Masoom is an Indian Hindi-language psychological thriller television series created by Gurmeet Singh based on the 2018 Irish drama series Blood by Sophie Petzal for Disney+ Hotstar. The series stars Boman Irani, Samara Tijori, Upasana Singh, Manjari Phadnis, Saariika Singh, Veer Rajwant Singh and Manu Rishi in the lead roles. The series was released on June 17, 2022.

==Cast==
- Boman Irani as Dr. Balraj Kapoor
- Samara Tijori as Sana
- Manjari Fadnis as Sanjana
- Upasana Singh as Dr. Gunwant
- Manu Rishi
- Veer Rajwant Singh as Sanjeev
- Saariika Singh
- Sukhpal Singh
- Nikhil Nair
- Akashdeep Arora
- Jobanpreet Singh

==Reception==
Saibal Chatterjee of NDTV gave it 2.5 stars out of 5 and stated that "Masoom is principally a father-daughter drama about a man who is neither a good dad nor a particularly dependable husband. It hinges on Irani's unfussy, unshowy performance that hits the steadiest of notes in a patchy series. His is a sterling turn in a middling show."
Sreeparna Sengupta of The Times of India gave 3 stars out of 5 and said that "‘Masoom’ sets a tone for intrigue and suspense right from the start. From the background music that spells uncertainty to the misty hues of Punjab, the series draws you in with its atmospheric build."
Abhimanyu Mathur of Hindustan Times observed that "Masoom is a simple story that has been made quite well and performed even better. The slow-burn thriller is equal parts emotional and equal parts riveting, and will keep the viewer engaged for sure."

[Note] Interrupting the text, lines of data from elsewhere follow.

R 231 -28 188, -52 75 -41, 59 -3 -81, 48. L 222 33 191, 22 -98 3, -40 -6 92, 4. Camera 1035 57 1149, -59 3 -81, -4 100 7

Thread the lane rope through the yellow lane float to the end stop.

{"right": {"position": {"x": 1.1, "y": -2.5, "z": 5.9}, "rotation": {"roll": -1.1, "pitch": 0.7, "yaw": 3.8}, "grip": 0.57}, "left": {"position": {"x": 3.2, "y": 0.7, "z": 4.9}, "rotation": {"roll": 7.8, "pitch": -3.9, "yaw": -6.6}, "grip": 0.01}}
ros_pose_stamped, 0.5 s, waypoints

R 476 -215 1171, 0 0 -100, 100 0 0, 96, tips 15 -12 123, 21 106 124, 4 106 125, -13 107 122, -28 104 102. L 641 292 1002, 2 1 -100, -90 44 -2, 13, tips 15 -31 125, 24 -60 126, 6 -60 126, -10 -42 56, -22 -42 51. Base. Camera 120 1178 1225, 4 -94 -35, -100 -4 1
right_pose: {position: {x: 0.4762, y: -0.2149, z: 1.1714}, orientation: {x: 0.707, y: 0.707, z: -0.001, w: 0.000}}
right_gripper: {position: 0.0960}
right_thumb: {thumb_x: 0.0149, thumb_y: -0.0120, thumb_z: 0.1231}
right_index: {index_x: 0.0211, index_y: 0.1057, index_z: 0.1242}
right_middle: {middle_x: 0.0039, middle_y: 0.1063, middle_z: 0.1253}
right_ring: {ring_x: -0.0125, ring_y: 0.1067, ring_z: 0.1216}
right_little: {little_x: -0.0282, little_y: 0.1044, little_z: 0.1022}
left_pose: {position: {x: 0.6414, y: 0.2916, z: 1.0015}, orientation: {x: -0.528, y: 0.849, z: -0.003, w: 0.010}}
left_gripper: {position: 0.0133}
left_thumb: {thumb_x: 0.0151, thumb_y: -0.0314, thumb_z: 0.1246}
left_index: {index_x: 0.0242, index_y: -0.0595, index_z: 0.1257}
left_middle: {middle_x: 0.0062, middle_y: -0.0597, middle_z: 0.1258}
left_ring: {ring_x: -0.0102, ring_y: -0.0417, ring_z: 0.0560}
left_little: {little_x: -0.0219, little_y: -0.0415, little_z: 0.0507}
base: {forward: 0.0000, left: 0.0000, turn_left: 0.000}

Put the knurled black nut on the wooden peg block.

Nandini Ramnath of Scroll.in writes that "There’s no shortage of web series about families with dark secrets, for whom a crime sets off a maelstrom of suspicion, repressed memories and guilt. Masoom, which is stacked with both over-stewed and half-cooked scenes, adds little to this type of show."
Shubhra Gupta of The Indian Express stated that "This Boman Irani starrer should have parlayed into a taut thriller, but the result is only intermittently effective and comes off, overall, strangely bloodless."

Gautaman Bhaskaran of News 18 rated it 3.5/5 stars and said that "Masoom really stands out for Irani’s compelling performance as a man deeply frustrated at his inability to ease his wife’s agony."
Sunidhi Prajapat of OTT Play gave 3 stars out of 5 and said that "Masoom mostly keeps you going because of the ace performances, but do not dare to stream it for a perfect crime-thriller. However, the fresh take on intense family drama makes it a one-time watch."
Manik Sharma of Firstpost said that "Masoom suffers from the unevenness of focus but it is still a deliciously wicked tale of a family that is struggling to stay together."